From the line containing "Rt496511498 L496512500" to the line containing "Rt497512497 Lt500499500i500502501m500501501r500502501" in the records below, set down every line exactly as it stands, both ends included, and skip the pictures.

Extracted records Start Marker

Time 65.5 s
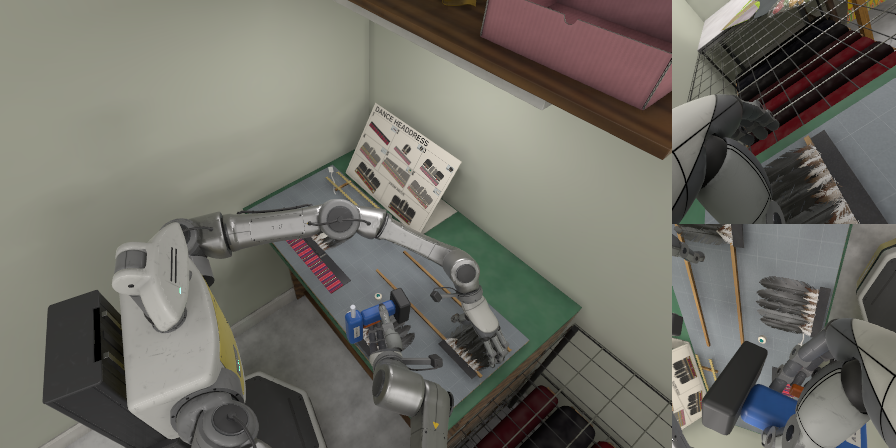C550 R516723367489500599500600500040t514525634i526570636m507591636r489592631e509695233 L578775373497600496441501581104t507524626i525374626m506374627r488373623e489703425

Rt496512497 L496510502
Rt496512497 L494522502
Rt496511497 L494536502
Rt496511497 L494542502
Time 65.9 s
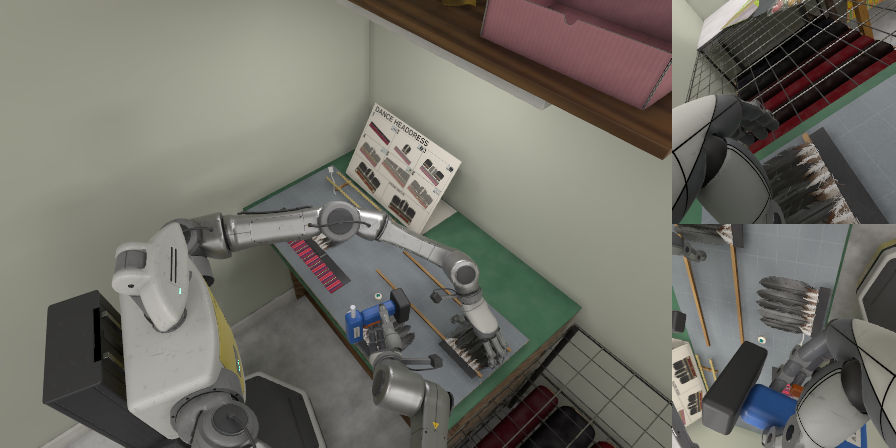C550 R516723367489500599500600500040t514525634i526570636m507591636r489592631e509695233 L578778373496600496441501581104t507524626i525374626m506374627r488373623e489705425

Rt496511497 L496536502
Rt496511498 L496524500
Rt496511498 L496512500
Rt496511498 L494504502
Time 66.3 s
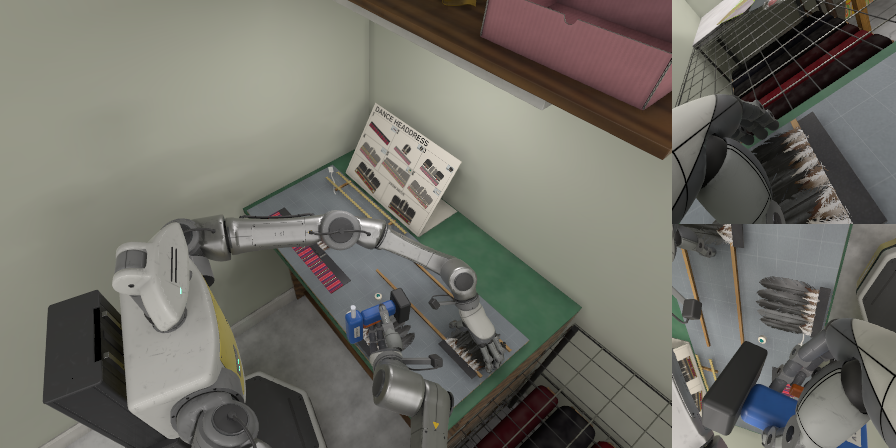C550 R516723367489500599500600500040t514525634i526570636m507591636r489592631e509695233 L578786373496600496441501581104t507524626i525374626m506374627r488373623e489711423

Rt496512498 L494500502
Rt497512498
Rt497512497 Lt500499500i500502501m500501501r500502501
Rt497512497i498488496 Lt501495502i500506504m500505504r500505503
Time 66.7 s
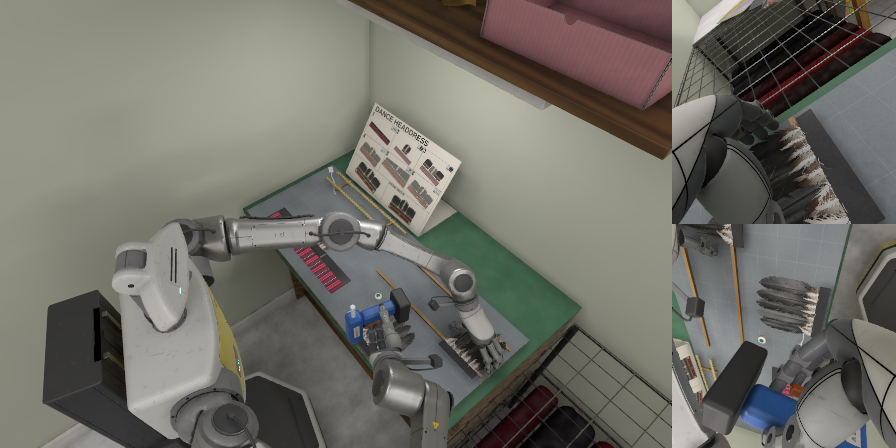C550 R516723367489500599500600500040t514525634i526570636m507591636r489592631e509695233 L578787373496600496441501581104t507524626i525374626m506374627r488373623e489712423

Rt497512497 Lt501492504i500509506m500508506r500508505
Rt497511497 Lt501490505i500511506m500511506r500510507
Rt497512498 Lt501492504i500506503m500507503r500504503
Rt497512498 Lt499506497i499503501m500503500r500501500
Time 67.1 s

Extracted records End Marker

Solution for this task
Rt496511498 L496512500
Rt496511498 L494504502
Time 66.3 s
C550 R516723367489500599500600500040t514525634i526570636m507591636r489592631e509695233 L578786373496600496441501581104t507524626i525374626m506374627r488373623e489711423

Rt496512498 L494500502
Rt497512498
Rt497512497 Lt500499500i500502501m500501501r500502501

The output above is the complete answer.